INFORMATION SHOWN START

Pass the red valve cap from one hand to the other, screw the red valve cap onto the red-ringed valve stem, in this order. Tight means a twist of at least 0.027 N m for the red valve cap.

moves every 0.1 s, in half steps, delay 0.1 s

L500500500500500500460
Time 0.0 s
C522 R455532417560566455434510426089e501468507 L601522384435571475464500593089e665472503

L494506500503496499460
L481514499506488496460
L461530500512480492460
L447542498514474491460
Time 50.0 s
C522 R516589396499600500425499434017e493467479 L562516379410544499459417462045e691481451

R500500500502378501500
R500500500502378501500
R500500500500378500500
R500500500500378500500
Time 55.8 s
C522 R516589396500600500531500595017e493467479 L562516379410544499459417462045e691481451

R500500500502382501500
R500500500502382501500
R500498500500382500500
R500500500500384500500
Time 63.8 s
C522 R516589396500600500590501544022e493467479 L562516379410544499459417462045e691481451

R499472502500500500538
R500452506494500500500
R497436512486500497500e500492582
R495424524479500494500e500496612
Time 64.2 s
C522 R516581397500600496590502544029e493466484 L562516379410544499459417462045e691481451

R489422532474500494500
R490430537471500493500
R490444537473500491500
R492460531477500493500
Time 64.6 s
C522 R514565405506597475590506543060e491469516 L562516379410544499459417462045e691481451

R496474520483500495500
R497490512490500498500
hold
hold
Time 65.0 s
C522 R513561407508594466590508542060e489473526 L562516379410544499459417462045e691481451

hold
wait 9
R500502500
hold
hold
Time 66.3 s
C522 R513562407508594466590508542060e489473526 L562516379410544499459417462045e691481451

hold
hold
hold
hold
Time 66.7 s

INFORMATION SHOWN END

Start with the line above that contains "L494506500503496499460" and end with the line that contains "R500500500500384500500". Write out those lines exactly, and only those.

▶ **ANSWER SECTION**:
L494506500503496499460
L481514499506488496460
L461530500512480492460
L447542498514474491460
Time 50.0 s
C522 R516589396499600500425499434017e493467479 L562516379410544499459417462045e691481451

R500500500502378501500
R500500500502378501500
R500500500500378500500
R500500500500378500500
Time 55.8 s
C522 R516589396500600500531500595017e493467479 L562516379410544499459417462045e691481451

R500500500502382501500
R500500500502382501500
R500498500500382500500
R500500500500384500500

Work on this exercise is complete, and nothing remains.